Sullivan v. Graham

57 N.W.2d 447, 336 Mich. 65, 1953 Mich. LEXIS 450
CourtMichigan Supreme Court
DecidedMarch 10, 1953
DocketDocket 18, Calendar 45,366
StatusPublished
Cited by16 cases

This text of 57 N.W.2d 447 (Sullivan v. Graham) is published on Counsel Stack Legal Research, covering Michigan Supreme Court primary law. Counsel Stack provides free access to over 12 million legal documents including statutes, case law, regulations, and constitutions.

Bluebook
Sullivan v. Graham, 57 N.W.2d 447, 336 Mich. 65, 1953 Mich. LEXIS 450 (Mich. 1953).

Opinion

Reid, J.

Plaintiff, a residential builder living in Michigan, brought this action at law to recover the balance due him from defendant for labor and materials furnished defendant under a contract for the alteration of defendant’s dwelling house in Grosse Pointe, in Wayne county. The court granted defendant’s motion to dismiss because the declaration did not allege that plaintiff had a residential builder’s license, which allegation is required by section 19 of the act hereinafter referred to. Plaintiff appeals.
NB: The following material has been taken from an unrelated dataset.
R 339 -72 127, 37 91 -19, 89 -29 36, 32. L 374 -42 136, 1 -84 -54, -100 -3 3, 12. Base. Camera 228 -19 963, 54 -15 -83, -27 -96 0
Involved in this appeal is the validity of PA 1939, No 311, as amended by PA 1945, No 315. Not brought into critical discussion are amendments of the act in question by PA 1951, No 49, which act of 1951 went into effect after plaintiff’s cause of action arose and the instant suit had been begun.

Sections 3, 4 (in part) and 20 of the act in question (CL 1948, §§ 338.703, 338.704, 338.720 [Stat Ann 1949 Cum Supp §§ 18.85 (3), 18.85 (4) and 18.85 (20) ]) are as follows:

“Sec. 3. On and after the first day of May, 1945, which shall be the effective date of this act, it shall be unlawful for any person to engage in the business of or to act in the capacity of a residential builder *67 and/or a residential maintenance and alteration contractor in any county within this State now having or which hereafter may attain a total population of over 250,000 inhabitants without having a license therefor, as herein provided, unless such person is particularly exempted as provided in this act.
“Sec. 4. This act shall not apply to * * *
“(c) Trustees of an express trust or officers of a court providing they are acting within the terms of their trust or office respectively; * * *
“(g) This act shall not apply to any work or operation performed by or for any bank, trust company, building and loan association, or savings and loan association on any property to which they hold title or have an equitable title or in which they have a financial interest. * * *
“Sec. 20. On the effective date of this act it shall be the duty of the secretary of State to certify to the commission the counties which have a population in excess of 250,000 inhabitants on such date. Whenever any county shall hereafter attain a population in excess of 250,000 inhabitants, it shall be the duty of the secretary of State to certify that fact, at the request of any inhabitant of such county, and after the lapse of 90 days from the date of' any such certification, the provisions of this act shall become applicable within any such county: Provided, That in counties with a population of less than 250,000 the provisions of this act shall become effective when the board of supervisors of the county shall by a 3/5 vote elect to come within the provisions of this act.”

Plaintiff claims the act unconstitutional and void because by its own terms it restricts its application to counties of 250,000 inhabitants, being applicable (in 1945) only to Wayne and 3 other counties.

Cited in the briefs are Attorney General, ex rel. Dingeman, v. Lacy, 180 Mich 329, and Mulloy v. Wayne County Board of Supervisors, 246 Mich 632.

*68 Section 20 makes inapplicable to the instant case much of the reasoning we adopted in the Mulloy Case (especially the words hereinbelow italicized). "We quote from pages 639, 640 of the Mulloy Case as follows:

“The wording of the title and of section 1 alone might not be sufficient to necessitate a holding that the act could not be made applicable to any county other than "Wayne, and is, therefore, a local act; but we are of the opinion that the act as a whole is so framed that it cannot be made applicable to other counties as they acquire a population of 300,000 or more; and that by its very terms it is made clear it was not intended the act should be put in force in such other counties. No provision is made in the act for so doing. No other conclusion can be reached than that it is local legislation applicable to Wayne county only. The act contains no provision for a referendum, and it has not been submitted to a vote in Wayne county. It violates section 30, article 5, of the Constitution, and must be held invalid.” (Italics supplied.)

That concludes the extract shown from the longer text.